After the sink connector is configured above, then make sure to call the createSink function with the config_name of the configuration like so:
createSink config_name
This needs to be put after the createSink function definition.
- Create a copy of
sample.env
and rename it to.env
. - Update the variable
DOCKER_HOST_IP
to the local IP address of the system running docker and set an admin user password with theMONGO_DB_PASS
variable.- If connecting to a separately deployed mongo cluster make sure to specify the
MONGO_IP
andMONGO_PORT
.
- If connecting to a separately deployed mongo cluster make sure to specify the
- Navigate back to the root directory and run the following command:
docker compose -f docker-compose-mongo.yml up -d
- Using either a local kafka install or kcat to produce a sample message to one of the sink topics. Optionally, you can separately run the ODE and process messages directly from it's output.

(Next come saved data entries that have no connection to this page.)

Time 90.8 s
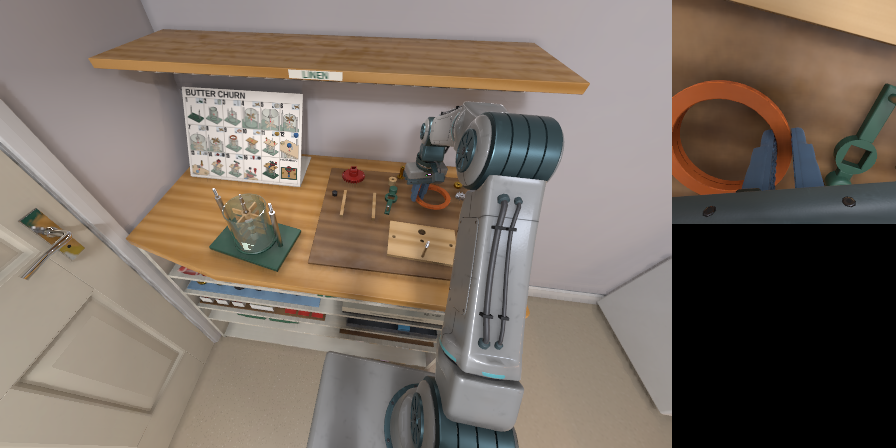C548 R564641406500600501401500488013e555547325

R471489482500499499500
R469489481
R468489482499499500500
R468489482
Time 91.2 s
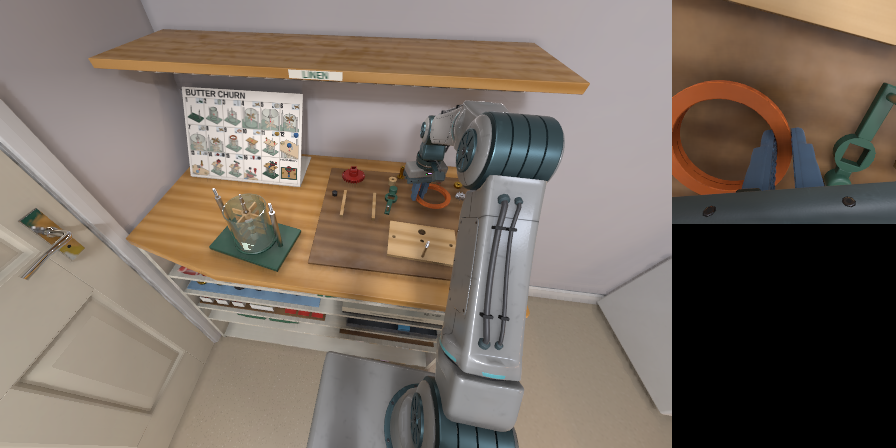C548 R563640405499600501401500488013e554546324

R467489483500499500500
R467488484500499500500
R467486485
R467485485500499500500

- Using MongoDB Compass or another DB visualizer connect to the MongoDB database using this connection string:
mongodb://[admin_user]:[admin_password]@localhost:27017/
- Now we are done! If everything is working properly you should see an ODE database with a collection for each kafka sink topic that contains messages.
If the Kafka connect image crashes with the following error:
bash: /scripts/connect_wait.sh: /bin/bash^M: bad interpreter: No such file or directory
Please verify that the line endings in the (connect_start.sh) and (connect_wait.sh) are set to LF instead of CRLF.